On y apprend ce qu’évidemment on soupçonnait déjà : la pression des lobbys sur les édiles européens. Des lobbys en ordre de bataille dès 2018 sous la houlette de l’Acea (Association des constructeurs européens d’automobiles) dirigée à l’époque par Carlos Tavares. Selon Voxeurop, tout y passe pour mettre la pression sur la Commission, et notamment sur le Néerlandais Frans Timmermans l’un de ses vice-présidents.
Toujours selon VoxEurop, des études contestables, des courriers et des mails sont envoyés à l'édile. Après Timmermans, l’Acea cible un autre personnage : la haute fonctionnaire Kerstin Jorna, directrice générale du marché intérieur et de l’industrie. Des tonnes de courriers et de rendez-vous en visio plus tard, l’acharnement commence à produire ses fruits. Euro7 s’en retrouve affaibli et la commission préconise des taux d’émissions de NOx de 20 à 30 mg /km au lieu des 10 mg souhaités au départ. L’Acea est content, mais ce n’est pas suffisant.
Alors, l’association allume le deuxième étage de sa fusée et s’attaque à Thierry Breton. Le Français, commissaire au Marché intérieur et à l’Industrie est un poids lourd à Bruxelles et il reçoit les représentants des constructeurs le 19 mai 2021 en leur demandant de présenter un « projet alternatif ». Il arrive sur le bureau du commissaire deux mois plus tard et préconise « le maintien des conditions actuelles de test des émissions et quasi-statu quo sur les rejets d’oxydes d’azote, faute de quoi l’électrification du parc automobile serait compromise ». Pas moins. En gros, si vous voulez qu’on tienne nos objectifs pour 2035, il faut nous lâcher avec Euro7.

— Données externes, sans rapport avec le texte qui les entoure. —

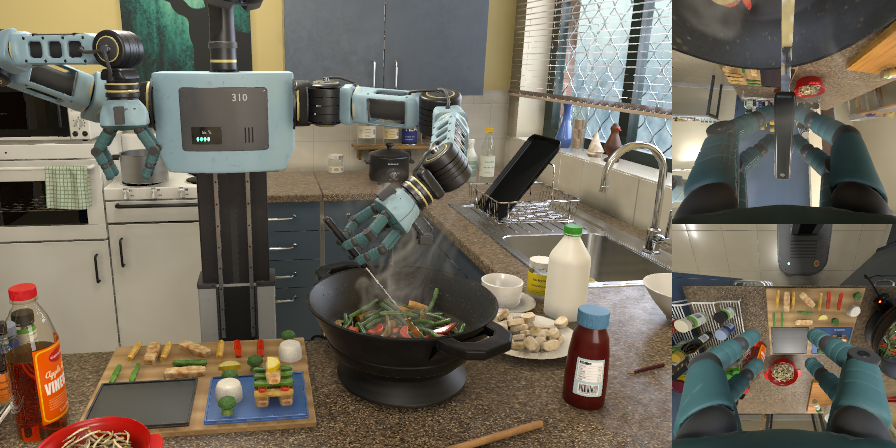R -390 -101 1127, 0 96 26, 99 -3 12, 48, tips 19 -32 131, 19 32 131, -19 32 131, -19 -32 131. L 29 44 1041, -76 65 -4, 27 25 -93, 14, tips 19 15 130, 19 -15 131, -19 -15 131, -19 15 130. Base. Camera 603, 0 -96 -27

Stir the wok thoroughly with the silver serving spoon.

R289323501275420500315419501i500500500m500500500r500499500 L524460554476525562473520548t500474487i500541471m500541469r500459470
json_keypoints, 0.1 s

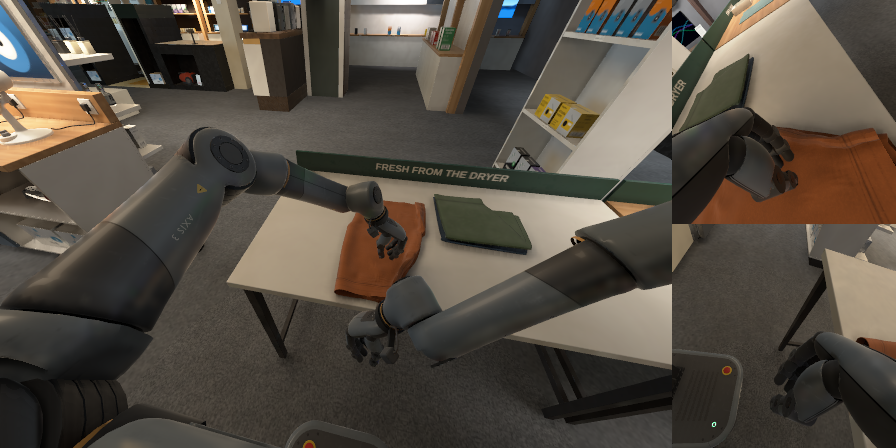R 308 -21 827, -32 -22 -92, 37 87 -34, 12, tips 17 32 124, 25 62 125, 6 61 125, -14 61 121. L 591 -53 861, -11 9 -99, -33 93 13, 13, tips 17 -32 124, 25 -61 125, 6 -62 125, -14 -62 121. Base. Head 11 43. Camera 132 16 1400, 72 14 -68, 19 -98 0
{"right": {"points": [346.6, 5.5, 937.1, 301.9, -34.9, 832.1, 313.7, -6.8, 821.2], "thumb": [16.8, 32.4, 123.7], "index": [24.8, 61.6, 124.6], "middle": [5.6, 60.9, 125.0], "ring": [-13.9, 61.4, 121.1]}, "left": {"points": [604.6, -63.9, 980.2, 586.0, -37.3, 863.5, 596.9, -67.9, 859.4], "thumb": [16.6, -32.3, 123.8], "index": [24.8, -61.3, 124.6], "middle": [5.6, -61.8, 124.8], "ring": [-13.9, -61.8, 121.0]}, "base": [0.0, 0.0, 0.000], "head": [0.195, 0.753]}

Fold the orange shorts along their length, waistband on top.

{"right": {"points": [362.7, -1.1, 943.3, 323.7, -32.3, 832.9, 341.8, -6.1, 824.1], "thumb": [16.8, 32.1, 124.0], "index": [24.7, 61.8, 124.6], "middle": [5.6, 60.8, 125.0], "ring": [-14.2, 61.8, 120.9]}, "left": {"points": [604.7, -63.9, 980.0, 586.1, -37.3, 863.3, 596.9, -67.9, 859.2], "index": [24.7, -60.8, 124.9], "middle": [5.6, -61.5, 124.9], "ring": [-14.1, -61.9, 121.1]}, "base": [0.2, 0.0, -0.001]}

Un déjeuner secret à Bruxelles
Ces éléments de langage seront assénés et répétés au cours d’un déjeuner, le 1er juin 2022. Et il ne se déroule pas dans le salon particulier et caché d’un restaurant bruxellois, mais au siège même de l’Acea. On y retrouve évidemment le PDG de BMW, Oliver Zipse devenu entre temps président de l'association, ainsi que Kerstin Jorna, la haute fonctionnaire chargée de l’affaire et son équipe. Étonnamment, ce rendez-vous ne figure pas à son agenda, alors que les rencontres entre les membres du personnel de la Commission et les lobbys, s’ils sont autorisés, doivent être officiellement annoncés.
La norme paraît donc bien moribonde dès cette période. Mais le coup de grâce est donné près d’un an après, au printemps 2023. Car pour bien appuyer leur demande et en finir une fois pour toutes avec le texte, les constructeurs réunis expliquent qu’en adoptant un Euro7 durci, le coût supplémentaire pour le client serait de l’ordre de 2 600 euros pour une voiture diesel. Intolérable pour huit pays membres de l’Union, dont la France, l’Italie et les nations qui disposent de marques nationales ou d’usines automobiles.

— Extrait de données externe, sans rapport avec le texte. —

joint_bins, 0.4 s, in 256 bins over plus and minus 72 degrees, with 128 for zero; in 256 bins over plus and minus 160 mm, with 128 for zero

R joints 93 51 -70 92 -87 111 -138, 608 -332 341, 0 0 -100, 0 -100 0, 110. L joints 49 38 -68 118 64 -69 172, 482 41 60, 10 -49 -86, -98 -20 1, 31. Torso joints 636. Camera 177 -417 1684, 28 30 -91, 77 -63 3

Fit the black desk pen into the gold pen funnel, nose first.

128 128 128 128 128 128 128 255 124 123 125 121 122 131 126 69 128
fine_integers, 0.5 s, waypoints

Or, le consortium scientifique et technique réuni pour mesurer l’impact de la norme avait chiffré cette augmentation à 446 euros, une somme beaucoup plus supportable pour les consommateurs. Les membres de ce consortium expliquent que les constructeurs incluent dans leur calcul le prix d'une boîte automatique, dont toutes les voitures devraient disposer pour passer la fameuse norme, même allégée, Mais selon les ingénieurs du consortium, rien n’est plus faux. Ils ne sont pas entendus et même priés de revoir leur copie.
Depuis, l’eurodéputée verte Karima Delli, ne décolère pas. « L’argument financier, c’est l’arnaque du siècle ! Le coût induit par une Euro 7 ambitieuse serait faible. ». Pour elle, « sauver la vie des gens revient moins cher que de s’offrir une option peinture ».

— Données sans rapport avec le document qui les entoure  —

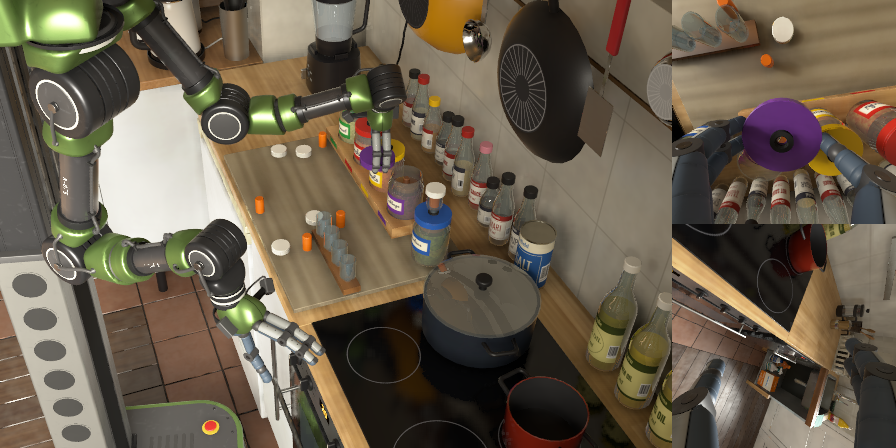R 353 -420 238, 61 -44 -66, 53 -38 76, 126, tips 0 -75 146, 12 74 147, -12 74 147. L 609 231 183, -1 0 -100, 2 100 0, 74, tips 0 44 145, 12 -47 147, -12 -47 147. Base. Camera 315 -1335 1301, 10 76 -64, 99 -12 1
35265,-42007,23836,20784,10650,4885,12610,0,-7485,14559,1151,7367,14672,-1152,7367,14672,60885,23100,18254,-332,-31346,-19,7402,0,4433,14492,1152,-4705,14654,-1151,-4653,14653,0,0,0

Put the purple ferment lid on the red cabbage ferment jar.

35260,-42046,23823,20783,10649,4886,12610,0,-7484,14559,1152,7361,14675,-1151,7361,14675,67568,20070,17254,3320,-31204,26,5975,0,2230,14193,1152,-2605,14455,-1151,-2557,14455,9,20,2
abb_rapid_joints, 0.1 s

Évidemment, il n’est pas question ici de démontrer le bien-fondé, ou non, d’une norme Euro7 très affaiblie. Elle sera certainement approuvée, en l’état, par le Parlement européen, comme elle l’est par les constructeurs, par Thierry Breton et même par Bruno Le Maire, puisque le ministre de l’économie affirmait-il y a quelques jours « s’être battu » pour cela. Mais cette histoire, si elle est avérée, témoigne néanmoins des us et coutumes bruxelloises et relance, pour le moins, le débat sur les rapports, et les pratiques, entre le secteur privé et public.